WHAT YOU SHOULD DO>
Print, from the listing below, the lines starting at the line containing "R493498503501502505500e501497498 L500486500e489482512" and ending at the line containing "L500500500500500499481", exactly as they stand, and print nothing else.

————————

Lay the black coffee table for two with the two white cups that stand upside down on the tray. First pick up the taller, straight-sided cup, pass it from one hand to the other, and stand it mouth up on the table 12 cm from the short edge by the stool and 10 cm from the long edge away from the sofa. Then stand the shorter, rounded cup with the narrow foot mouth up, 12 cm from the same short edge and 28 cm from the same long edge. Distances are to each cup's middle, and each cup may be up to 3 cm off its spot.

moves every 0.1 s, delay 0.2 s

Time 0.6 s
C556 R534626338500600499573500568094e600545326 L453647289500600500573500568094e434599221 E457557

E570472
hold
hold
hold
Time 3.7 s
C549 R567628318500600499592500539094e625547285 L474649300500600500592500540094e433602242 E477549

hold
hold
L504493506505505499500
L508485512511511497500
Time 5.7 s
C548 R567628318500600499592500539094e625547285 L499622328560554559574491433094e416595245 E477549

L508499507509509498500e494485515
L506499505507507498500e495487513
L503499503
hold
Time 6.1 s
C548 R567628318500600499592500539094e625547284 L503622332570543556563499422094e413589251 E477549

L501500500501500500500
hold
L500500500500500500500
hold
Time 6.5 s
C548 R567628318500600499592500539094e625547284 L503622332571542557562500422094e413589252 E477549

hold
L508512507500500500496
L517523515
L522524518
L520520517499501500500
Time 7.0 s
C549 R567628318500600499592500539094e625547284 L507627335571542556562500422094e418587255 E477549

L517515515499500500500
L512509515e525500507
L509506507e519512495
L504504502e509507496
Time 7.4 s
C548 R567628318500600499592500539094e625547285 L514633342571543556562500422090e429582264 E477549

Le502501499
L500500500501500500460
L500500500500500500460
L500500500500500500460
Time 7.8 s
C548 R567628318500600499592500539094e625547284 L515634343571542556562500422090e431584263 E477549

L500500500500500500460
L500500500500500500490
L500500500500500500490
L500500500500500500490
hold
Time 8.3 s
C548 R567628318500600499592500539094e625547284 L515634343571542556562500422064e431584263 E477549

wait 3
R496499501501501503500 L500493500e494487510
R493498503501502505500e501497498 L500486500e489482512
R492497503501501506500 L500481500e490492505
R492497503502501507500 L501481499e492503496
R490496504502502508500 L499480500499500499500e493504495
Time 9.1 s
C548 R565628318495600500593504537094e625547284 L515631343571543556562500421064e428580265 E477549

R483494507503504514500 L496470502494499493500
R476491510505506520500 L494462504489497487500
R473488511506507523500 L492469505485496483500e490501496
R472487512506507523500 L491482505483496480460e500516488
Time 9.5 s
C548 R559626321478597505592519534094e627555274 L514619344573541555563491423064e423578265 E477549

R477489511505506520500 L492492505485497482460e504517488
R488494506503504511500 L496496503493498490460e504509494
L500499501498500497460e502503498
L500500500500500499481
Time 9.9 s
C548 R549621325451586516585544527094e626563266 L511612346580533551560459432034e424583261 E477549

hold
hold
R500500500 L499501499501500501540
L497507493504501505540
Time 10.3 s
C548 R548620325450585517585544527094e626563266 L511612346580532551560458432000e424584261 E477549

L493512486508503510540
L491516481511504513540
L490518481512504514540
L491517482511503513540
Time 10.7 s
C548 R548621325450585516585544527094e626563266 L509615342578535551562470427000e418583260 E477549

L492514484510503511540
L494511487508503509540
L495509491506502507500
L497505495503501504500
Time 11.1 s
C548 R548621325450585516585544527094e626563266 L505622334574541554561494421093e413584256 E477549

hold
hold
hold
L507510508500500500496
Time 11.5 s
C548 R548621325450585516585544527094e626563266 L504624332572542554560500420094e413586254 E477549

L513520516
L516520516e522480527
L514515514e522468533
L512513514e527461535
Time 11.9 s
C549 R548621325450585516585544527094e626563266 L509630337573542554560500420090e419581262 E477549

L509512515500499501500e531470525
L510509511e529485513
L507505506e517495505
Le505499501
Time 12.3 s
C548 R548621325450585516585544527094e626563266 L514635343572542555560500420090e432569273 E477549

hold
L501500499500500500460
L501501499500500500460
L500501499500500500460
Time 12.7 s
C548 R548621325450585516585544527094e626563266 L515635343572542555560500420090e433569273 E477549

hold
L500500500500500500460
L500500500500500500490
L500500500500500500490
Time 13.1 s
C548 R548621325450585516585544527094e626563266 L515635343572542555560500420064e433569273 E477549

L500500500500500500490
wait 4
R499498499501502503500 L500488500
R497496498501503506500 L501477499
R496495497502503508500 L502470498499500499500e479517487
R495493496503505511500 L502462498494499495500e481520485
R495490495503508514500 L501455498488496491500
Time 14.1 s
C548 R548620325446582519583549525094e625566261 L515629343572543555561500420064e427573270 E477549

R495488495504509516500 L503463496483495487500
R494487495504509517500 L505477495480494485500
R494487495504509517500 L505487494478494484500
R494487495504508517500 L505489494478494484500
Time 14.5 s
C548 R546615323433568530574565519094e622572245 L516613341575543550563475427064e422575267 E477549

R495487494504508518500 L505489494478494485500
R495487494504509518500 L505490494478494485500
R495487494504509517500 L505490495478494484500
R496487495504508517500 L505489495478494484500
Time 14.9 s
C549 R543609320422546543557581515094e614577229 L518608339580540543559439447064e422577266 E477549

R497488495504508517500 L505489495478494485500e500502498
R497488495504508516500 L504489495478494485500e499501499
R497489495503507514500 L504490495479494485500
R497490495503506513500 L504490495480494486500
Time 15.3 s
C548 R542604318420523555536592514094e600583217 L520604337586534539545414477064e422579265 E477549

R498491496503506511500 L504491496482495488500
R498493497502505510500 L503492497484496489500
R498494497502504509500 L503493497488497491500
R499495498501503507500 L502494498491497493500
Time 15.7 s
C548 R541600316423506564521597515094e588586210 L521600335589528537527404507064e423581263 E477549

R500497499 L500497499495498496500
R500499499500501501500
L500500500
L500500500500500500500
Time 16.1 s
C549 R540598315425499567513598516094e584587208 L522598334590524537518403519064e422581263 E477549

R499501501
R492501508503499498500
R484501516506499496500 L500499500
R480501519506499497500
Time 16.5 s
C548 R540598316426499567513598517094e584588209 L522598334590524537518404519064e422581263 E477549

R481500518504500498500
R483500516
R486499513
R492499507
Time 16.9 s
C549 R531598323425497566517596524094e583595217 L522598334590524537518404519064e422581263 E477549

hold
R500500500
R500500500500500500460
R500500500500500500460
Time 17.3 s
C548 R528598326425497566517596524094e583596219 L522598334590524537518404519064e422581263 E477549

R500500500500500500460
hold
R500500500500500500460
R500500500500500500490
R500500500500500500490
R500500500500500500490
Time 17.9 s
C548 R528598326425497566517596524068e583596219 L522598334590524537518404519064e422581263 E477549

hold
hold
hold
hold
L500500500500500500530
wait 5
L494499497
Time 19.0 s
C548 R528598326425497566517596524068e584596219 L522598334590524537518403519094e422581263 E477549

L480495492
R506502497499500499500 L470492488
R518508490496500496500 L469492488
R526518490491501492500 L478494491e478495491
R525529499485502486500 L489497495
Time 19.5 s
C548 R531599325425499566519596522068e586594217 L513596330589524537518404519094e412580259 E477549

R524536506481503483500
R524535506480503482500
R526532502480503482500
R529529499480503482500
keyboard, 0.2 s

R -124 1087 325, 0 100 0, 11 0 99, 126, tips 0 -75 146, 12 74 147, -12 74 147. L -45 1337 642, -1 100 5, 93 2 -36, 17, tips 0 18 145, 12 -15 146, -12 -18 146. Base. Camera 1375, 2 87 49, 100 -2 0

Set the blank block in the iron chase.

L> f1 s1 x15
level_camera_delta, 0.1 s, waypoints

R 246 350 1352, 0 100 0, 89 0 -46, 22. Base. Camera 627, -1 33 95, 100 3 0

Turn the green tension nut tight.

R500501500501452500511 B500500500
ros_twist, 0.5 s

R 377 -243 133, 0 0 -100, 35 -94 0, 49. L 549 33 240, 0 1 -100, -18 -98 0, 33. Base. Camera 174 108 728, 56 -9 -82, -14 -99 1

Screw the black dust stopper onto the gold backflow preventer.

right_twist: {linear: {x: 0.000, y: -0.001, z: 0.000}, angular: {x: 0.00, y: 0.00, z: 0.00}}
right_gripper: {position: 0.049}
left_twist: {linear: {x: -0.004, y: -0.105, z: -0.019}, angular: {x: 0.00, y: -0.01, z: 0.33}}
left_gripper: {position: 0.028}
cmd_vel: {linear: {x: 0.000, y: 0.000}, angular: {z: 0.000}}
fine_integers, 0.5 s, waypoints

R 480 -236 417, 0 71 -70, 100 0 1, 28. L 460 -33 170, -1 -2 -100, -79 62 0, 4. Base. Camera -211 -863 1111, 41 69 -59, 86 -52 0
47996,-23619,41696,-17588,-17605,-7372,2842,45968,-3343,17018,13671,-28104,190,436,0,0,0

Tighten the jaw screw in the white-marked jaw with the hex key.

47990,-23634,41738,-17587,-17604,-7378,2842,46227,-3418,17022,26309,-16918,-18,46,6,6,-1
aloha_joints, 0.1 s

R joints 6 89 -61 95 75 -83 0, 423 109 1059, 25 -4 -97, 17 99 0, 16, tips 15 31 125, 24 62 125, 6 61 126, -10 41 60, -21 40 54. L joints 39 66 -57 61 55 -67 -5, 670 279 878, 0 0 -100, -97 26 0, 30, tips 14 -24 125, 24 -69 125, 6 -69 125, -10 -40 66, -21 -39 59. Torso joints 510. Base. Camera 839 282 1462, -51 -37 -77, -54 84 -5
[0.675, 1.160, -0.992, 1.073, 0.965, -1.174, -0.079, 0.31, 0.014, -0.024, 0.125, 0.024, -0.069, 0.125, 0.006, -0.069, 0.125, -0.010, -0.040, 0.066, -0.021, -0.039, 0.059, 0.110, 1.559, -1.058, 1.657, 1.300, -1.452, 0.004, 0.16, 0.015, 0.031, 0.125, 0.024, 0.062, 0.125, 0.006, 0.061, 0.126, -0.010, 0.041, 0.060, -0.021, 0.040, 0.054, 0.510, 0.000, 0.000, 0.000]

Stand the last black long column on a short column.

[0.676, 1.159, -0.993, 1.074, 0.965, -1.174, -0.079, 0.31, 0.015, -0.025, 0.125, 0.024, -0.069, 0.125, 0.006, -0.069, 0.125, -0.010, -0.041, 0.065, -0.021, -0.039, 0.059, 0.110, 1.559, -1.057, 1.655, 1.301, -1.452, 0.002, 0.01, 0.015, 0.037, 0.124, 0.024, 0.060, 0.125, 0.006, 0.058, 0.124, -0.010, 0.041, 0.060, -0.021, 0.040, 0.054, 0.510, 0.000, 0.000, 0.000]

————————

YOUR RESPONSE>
R493498503501502505500e501497498 L500486500e489482512
R492497503501501506500 L500481500e490492505
R492497503502501507500 L501481499e492503496
R490496504502502508500 L499480500499500499500e493504495
Time 9.1 s
C548 R565628318495600500593504537094e625547284 L515631343571543556562500421064e428580265 E477549

R483494507503504514500 L496470502494499493500
R476491510505506520500 L494462504489497487500
R473488511506507523500 L492469505485496483500e490501496
R472487512506507523500 L491482505483496480460e500516488
Time 9.5 s
C548 R559626321478597505592519534094e627555274 L514619344573541555563491423064e423578265 E477549

R477489511505506520500 L492492505485497482460e504517488
R488494506503504511500 L496496503493498490460e504509494
L500499501498500497460e502503498
L500500500500500499481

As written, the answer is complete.